Toutes affaires cessantes, Duvalier interrogea ce mauvais sujet, ce rebelle à sa tyrannie, ce déplaisant personnage qui osait dénigrer son gouvernement. Le procès pour délit d’opinion de cet opposant au président à vie, au «maître et seigneur de la république» ne fut pas bien long. Après un bref dialogue au cours duquel l’accusé refusa de se rétracter et d’abdiquer sa fierté, Duvalier décida de se débarrasser de son ennemi et d’en faire un exemple instructif à l’usage du peuple. Il ordonna qu’il fût attaché sur les lieux mêmes de son crime, là où il avait osé proférer des paroles critiques contre son administration et fusillé. Bien entendu, la sentence présidentielle est définitive, sans appel et applicable sans délai.

Vers les neuf heures du matin, alors que la foule intriguée commençait à se réunir devant l’église anglicane, un avion volant à basse altitude passa en rugissant au-dessus de la ville. Quand iI se posa à l’aéroport, on en fit sortir le prisonnier Lestrade que l’on poussa dans une voiture laquelle fonça à toute allure en direction de la rue du Quai, là où, l’arme au pied, l’attendait un peloton d’exécution. C’est dans un silence angoissé que l’on attacha l’infortuné au tronc de l’arbre, un puissant amandier qui avait pris racine sur le parvis de l’église. Avant que le commandant du peloton ne donnât l’ordre de tirer, un sergent répondant au nom d’Yvan Mahotières courut s’emparer du fusil d’un des soldats, visa soigneusement Clovis Lestrade à la tête et lui fit éclater le crâne. Pour faire bonne mesure, il lui tira deux autres balles qui traversèrent le corps pantelant du récalcitrant à l’autorité. Quand on commença à détacher le cadavre, la foule horrifiée et abasourdie de frayeur se dispersa dans le plus parfait mutisme, mais aussi, on le retiendra, dans l’indignation générale.

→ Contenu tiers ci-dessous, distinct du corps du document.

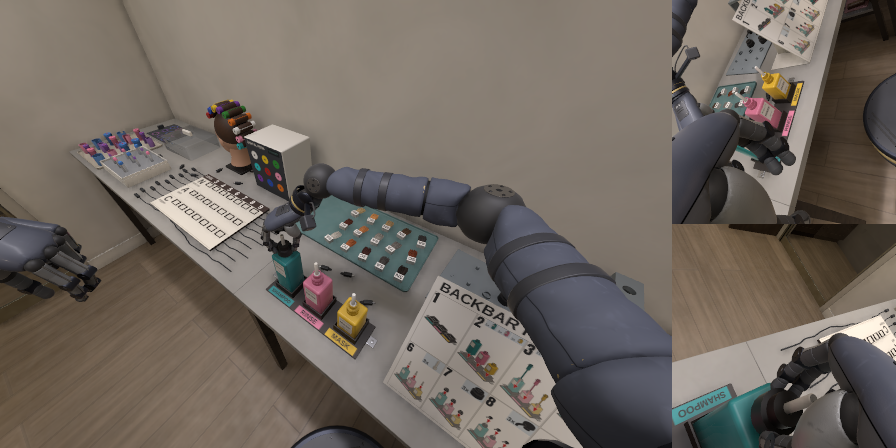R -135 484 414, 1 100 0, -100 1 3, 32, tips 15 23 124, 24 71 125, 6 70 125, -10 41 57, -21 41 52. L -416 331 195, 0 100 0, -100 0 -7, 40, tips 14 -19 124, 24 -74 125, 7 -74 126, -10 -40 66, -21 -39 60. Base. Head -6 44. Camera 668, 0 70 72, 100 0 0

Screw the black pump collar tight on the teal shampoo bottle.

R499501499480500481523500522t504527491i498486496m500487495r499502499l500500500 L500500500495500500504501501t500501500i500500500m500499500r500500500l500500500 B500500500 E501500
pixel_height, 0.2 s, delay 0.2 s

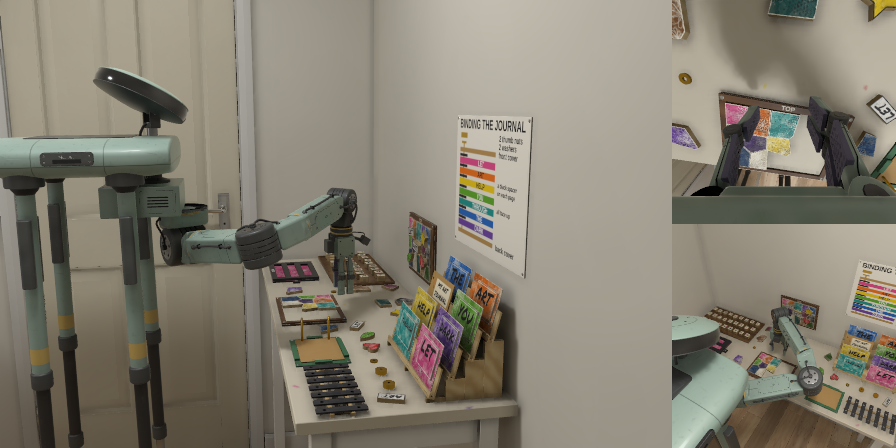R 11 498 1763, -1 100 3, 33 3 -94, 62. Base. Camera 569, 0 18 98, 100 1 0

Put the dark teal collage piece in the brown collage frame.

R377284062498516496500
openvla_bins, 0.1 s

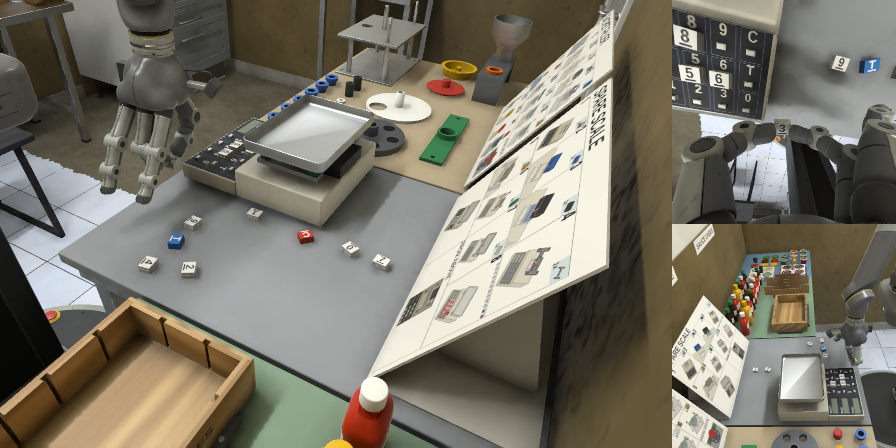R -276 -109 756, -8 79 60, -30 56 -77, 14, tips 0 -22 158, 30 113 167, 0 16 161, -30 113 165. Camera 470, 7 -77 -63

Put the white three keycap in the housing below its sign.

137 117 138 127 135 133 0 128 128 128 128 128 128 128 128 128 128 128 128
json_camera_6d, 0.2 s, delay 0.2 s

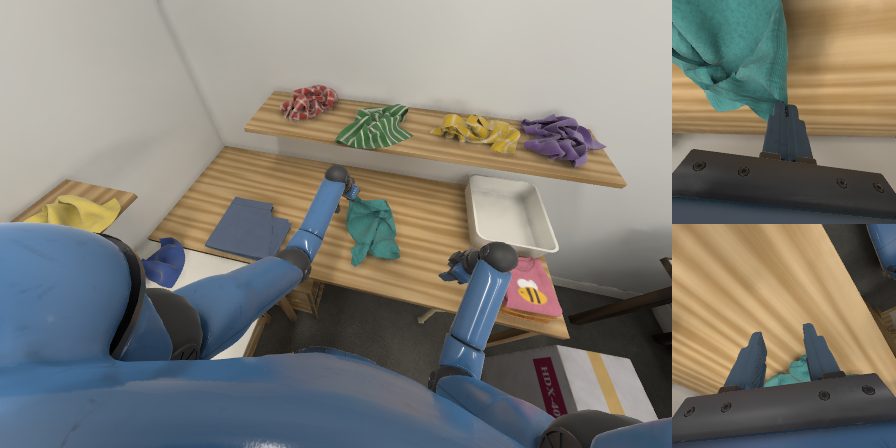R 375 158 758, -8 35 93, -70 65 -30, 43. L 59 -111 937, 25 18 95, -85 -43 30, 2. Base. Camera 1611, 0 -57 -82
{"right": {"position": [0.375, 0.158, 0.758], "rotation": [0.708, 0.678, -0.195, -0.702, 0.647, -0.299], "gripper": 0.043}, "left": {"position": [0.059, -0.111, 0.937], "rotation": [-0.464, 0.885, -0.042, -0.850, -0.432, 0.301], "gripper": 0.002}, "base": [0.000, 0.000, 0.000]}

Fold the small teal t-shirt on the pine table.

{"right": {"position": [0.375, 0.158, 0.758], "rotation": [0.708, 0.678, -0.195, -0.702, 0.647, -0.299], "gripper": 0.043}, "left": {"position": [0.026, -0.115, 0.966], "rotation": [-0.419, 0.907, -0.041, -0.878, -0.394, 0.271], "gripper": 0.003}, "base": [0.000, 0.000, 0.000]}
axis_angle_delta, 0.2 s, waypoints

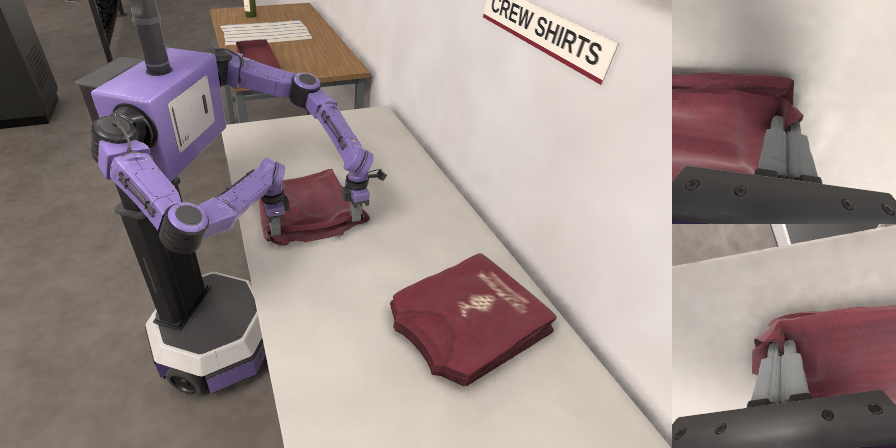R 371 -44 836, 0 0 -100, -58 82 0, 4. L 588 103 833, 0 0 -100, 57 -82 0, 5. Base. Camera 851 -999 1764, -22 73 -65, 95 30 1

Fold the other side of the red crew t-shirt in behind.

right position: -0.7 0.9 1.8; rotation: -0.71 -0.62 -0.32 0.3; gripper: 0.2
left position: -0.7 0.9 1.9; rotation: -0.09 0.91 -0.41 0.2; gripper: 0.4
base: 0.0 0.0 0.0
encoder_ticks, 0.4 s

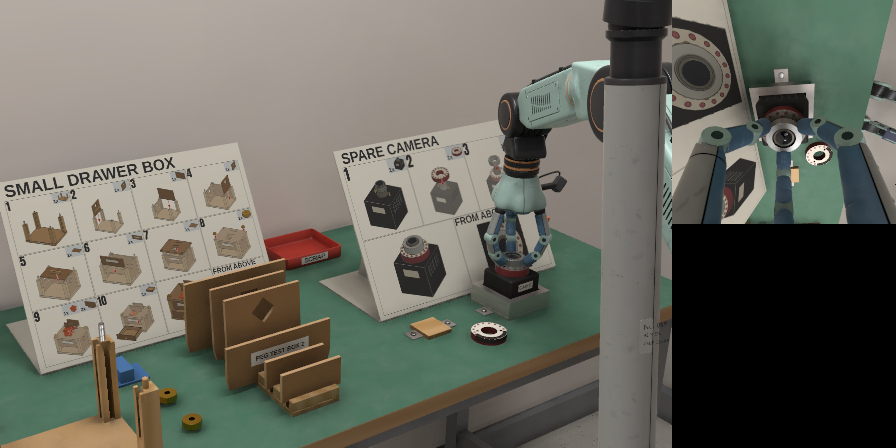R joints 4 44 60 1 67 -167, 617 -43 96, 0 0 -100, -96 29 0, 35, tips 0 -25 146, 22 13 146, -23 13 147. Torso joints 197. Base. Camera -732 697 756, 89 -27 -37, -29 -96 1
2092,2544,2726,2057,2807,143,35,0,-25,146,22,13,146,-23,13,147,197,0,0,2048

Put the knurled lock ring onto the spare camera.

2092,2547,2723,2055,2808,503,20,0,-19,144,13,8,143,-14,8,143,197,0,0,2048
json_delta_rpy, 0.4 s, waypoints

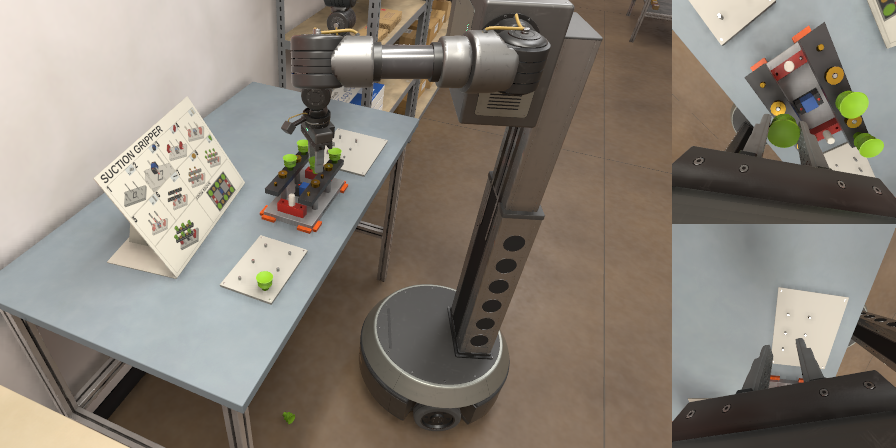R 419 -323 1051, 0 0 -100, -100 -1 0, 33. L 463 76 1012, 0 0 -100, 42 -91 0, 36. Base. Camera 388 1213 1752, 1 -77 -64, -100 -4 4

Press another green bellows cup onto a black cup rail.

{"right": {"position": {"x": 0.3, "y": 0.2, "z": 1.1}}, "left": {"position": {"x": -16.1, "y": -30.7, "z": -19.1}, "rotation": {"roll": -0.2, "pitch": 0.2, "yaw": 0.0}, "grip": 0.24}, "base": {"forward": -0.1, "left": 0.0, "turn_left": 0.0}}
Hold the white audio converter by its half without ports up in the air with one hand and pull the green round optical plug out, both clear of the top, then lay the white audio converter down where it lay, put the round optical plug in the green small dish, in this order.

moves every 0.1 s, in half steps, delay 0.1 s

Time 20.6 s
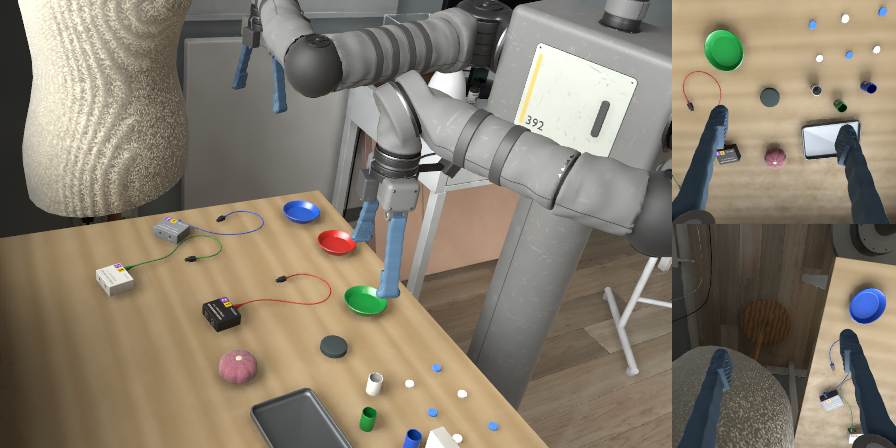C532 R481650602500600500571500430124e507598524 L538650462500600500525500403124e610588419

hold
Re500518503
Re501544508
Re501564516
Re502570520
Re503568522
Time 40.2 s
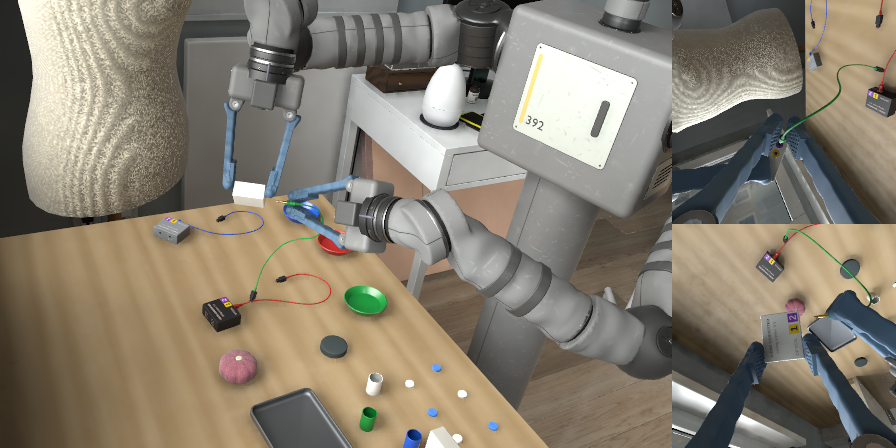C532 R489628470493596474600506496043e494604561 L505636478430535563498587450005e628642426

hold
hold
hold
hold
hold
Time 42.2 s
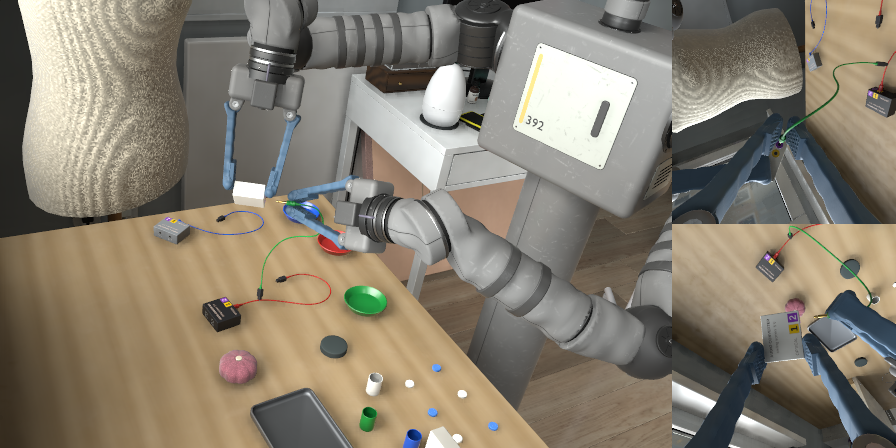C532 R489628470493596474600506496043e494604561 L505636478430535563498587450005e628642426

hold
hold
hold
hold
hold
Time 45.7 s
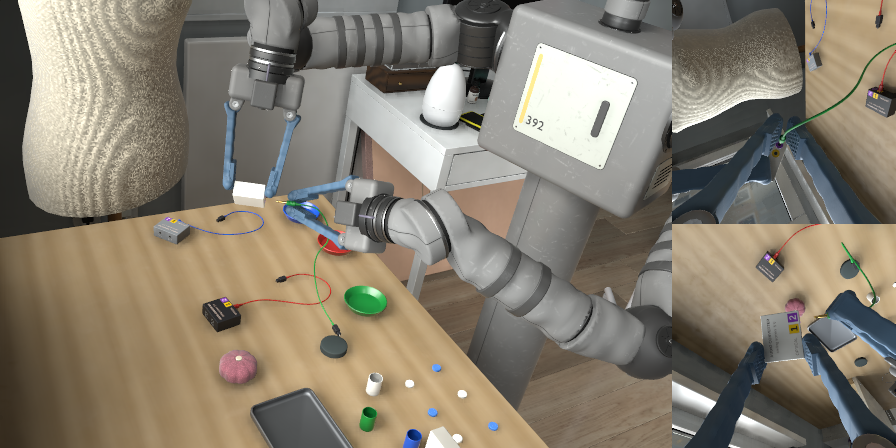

Ce n’est certes pas la première fois que l’on exécutait un condamné dans la ville. Tout le monde gardait le souvenir de l’exécution de René Péan, un entrepreneur de pompes funèbres qui, après avoir été interrogé pour une obscure affaire de meurtre par un «comité civilo-militaire» composé du commissaire du gouvernement Jean Valbrun, du préfet Louis Durand, du colonel ad honores Charles Lemoine et du chef de la police, le capitaine Serge Madiou, avait été fusillé le lendemain sur le Champ-de-Mars sans autre forme de procès. Cette justice expéditive n’avait pas trompé l’esprit public qui la regarda pour ce qu’elle était, c’est-à-dire un abject crime politique qui cachait des ressentiments personnels et de très sordides règlements de compte.

L’exécution de Clovis Lestrade était une décision prise par Duvalier qui exerçait sa mesquine vendetta contre un pauvre chômeur, un père de famille sans ressources, plongé dans la plus affreuse nécessité. C’était le châtiment impitoyable qu’un tyran détraqué appliquait contre la liberté de conscience d’un inoffensif citoyen. Son verdict qui obéissait à une tactique de terreur, voulait démontrer que sa police était vigilante et que sa colère serait sans indulgence ni compassion pour quiconque. Bien entendu, aucune note ne relata son exécution dans la presse, aucune apologie de ce nouvel acte criminel du pouvoir duvaliériste ne trouva sa place dans les journaux et moins encore dans les archives. À la chute de la dictature, l’épiscopat anglican s’empressa de faire abattre l’arbre contre lequel on avait attaché et fusillé Lestrade. Pourtant, lors de la Marche du souvenir, à Fort-Dimanche, l’officiant cita nommément Clovis Lestrade parmi les victimes du régime despotique de Duvalier. Le peuple n’avait pas encore oublié cette cruelle injustice, cette odieuse forfaiture du duvaliérisme intégral.